Extreme Dispute|Over a Cable Box


     CHICAGO (CN) – Two Chicago cops kept assaulting a woman after one cop knocked her out, then falsely charged her with assaulting them – all in a dispute over a borrowed cable box, the woman claims in Federal Court.



     Nicole Samuels and Ricco Acuna sued Chicago and its police Officers Christine Taylor and Carl Kirk.
     During the incident in July 2011, Samuels and Acuna lived with their infant son on the South Side in an apartment directly below Taylor’s apartment, according to the complaint. Kirk did not live in the building, but was dating Taylor, the couple says.
     “For reasons unknown, defendant Taylor began displaying hostility towards them – for a time prior to this incident both plaintiffs were harassed by defendant Taylor in various ways while defendant Taylor was on duty as a police officer (e.g. tickets, traffic stops, etc.),” the complaint states.
     “Shortly before this incident, defendant Taylor’s animosity towards plaintiffs became focused on a cable box she had lent plaintiffs a year or more prior. On more than one occasion leading up to the incident defendant Taylor would bang on plaintiffs’ front and/or back doors and demand the cable box be returned.
     “In the hopes of avoiding defendant Taylor, plaintiffs arranged for the building’s maintenance person to return the cable box.”
     But before that happened, the couple says, Taylor banged on their door.

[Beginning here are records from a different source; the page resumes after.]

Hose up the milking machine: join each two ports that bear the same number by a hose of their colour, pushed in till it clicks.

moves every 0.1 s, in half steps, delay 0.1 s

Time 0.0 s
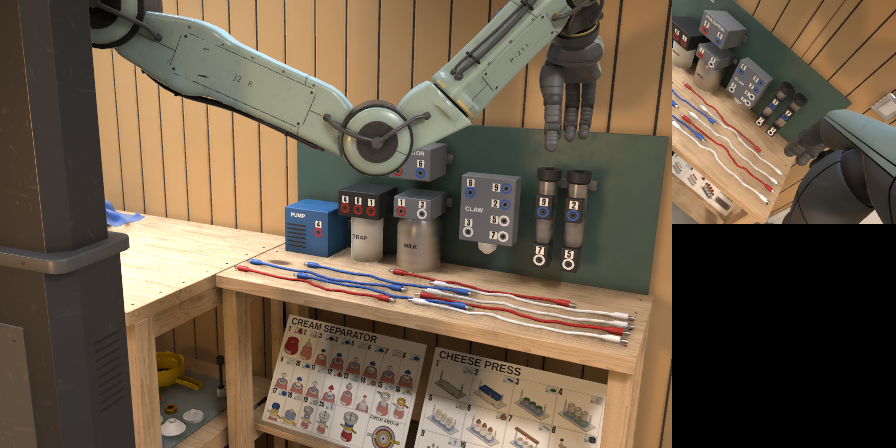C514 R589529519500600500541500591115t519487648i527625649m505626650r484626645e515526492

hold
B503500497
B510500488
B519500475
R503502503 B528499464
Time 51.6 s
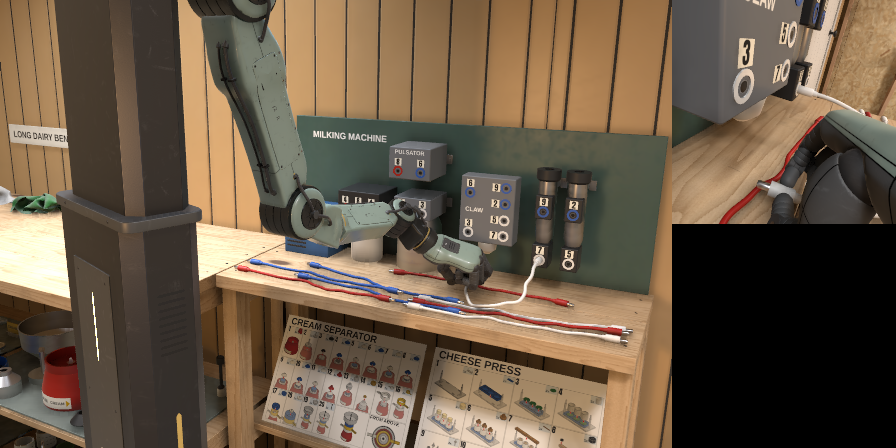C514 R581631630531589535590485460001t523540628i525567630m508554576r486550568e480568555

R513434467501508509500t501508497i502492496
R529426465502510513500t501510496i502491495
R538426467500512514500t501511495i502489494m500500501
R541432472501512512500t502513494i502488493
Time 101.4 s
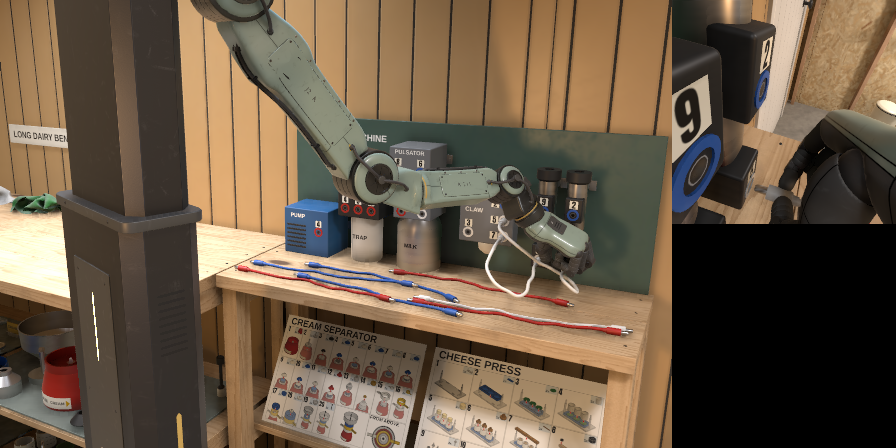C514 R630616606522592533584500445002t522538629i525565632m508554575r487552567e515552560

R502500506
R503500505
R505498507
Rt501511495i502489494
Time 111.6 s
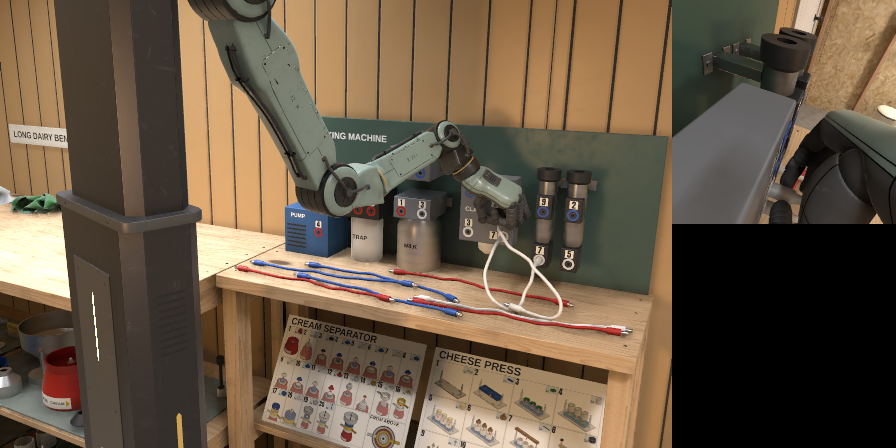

     “Ms. Samuels approached the door and listened. Ms. Samuels heard defendant Taylor say words to the effect of: ‘go cut the power to [Ms. Samuels’] apartment – the heat will force her out.’
     “Within a minute, the power in plaintiffs’ apartment was off. Plaintiff did not want to go outside, but plaintiff knew her child could not stay in the apartment on a hot July day without the ability to run the air conditioning or even a fan,” the complaint states.
     “Ms. Samuels strapped her son into a high chair, grabbed her keys, and looked out the back door. Not seeing anyone, Ms. Samuels – still in her pajamas – decided to make a run for the breaker in the basement. …
     “Upon entering the basement, Ms. Samuels was confronted by defendant Taylor’s teenage son and a man she had seen multiple times at Taylor’s apartment, now known to plaintiffs as defendant Carl Kirk.
     “Immediately, defendant Kirk began yelling at Ms. Samuels about defendant Taylor’s cable box, so Ms. Samuels turned around and tried to make it back to her door,” the complaint states.
     Samuels claims Taylor entered the basement then and said, “Give us your keys. Let us in or we’re going to arrest you. We’re police – don’t be stupid or we’ll lock you up.”
     When she tried to escape, “Defendant Kirk pushed Ms. Samuels backwards and threw a barrage of punches to Ms. Samuels’ face and head, splitting her lips open and causing a large gash on her head,” according to the complaint.
     “Ms. Samuels blacked out for a moment. When she came to, she was on the floor being hit by both defendants. Defendant Kirk put Ms. Samuels in a chokehold and attached one handcuff to Ms. Samuels. He then dragged her down the stairs into the foyer.
     “For the next several minutes, defendant Kirk repeatedly abused Ms. Samuels while defendant Taylor stood by watching. Defendant Kirk threw Ms. Samuels against walls, picked her up merely to throw her back down, struck her, and stomped on her back while she was lying defenseless on the ground.”
     When other police arrived, Samuels says, Kirk and Taylor accused her of assaulting them and she was taken to the station.
     When Acuna arrived at the police station, “Kirk claimed Mr. Acuna physically threatened him, knowing the allegations were false,” and he too was charged with battery of a police officer, the plaintiffs claim.
     The plaintiffs say they were acquitted at trial, and that “the judge stated he found the defendant officers’ testimony to be incredible and it was hard to believe they put their reputations on the line over a cable box.”
     They seek damages for excessive force, false arrest, failure to intervene, false imprisonment, malicious prosecution, and assault and battery.
     They are represented by Matthew Robison, with Barrido & Robison.